終盤まで無失点に抑えていながら84分にサイドから入れられての失点は、クロージングとしては褒められたものではないが、今日のポイントはそこではなかった。流れの中からFW伊佐が奪った2点目にこそ、大きな意味がある。ここまでの大分はセットプレーが絶好調で、FWの得点は開幕節の宇津元だけ。長丁場を戦う上での最大の懸念点が払拭されたという事実は、本当に大きいものがある。その伊佐は茂のゴールもアシストしており、終盤までプレスを掛け続けたことも合わせて文句なしのMVPだろう。

磐田相手に、試合をコントロールしていたのは大分だった。弓場と野嶽がうまく3ラインをつなげ、早いタイミングで縦にボールが入る。昨季までなら、いわゆる各駅停車のパスをつなげて自らスペースを消してしまっていたところを、ミドルレンジの縦パスで一気に相手守備の綻びを突く。これが今季の大分が採っている戦術であり、結果も内容も伴っているということなのだ。

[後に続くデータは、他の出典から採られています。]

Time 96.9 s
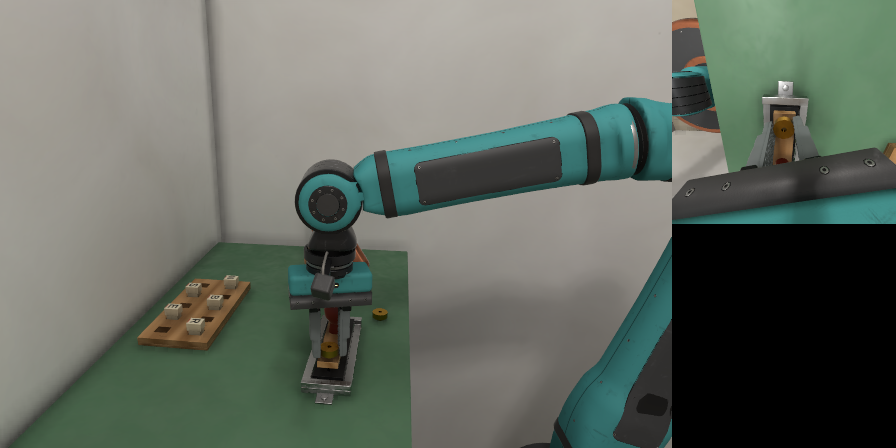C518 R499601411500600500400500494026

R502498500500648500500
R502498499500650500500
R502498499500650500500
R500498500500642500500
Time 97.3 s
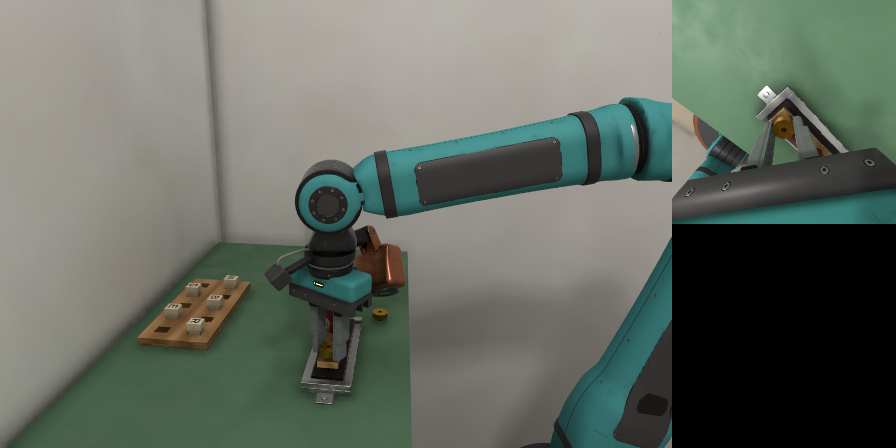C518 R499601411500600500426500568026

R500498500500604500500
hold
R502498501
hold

守備ではペレイラの存在感は3バックのセンターよりも右で増しているし、上夷が自信を持ってカバーリングしていることも大きい。デルランはちょっと前掛かりになりがちなのだが、その裏をしっかりカバーできているので、大きな穴は開かない。前節、今節と守備の詰め方がちょっとずれたがために失点につながってしまったようにも見えるが、お見合いでの失点よりはずっとよい。今のバランスでこれ以上負傷者が出なければ、まだまだトップ集団に食らいついて行けるはずだ。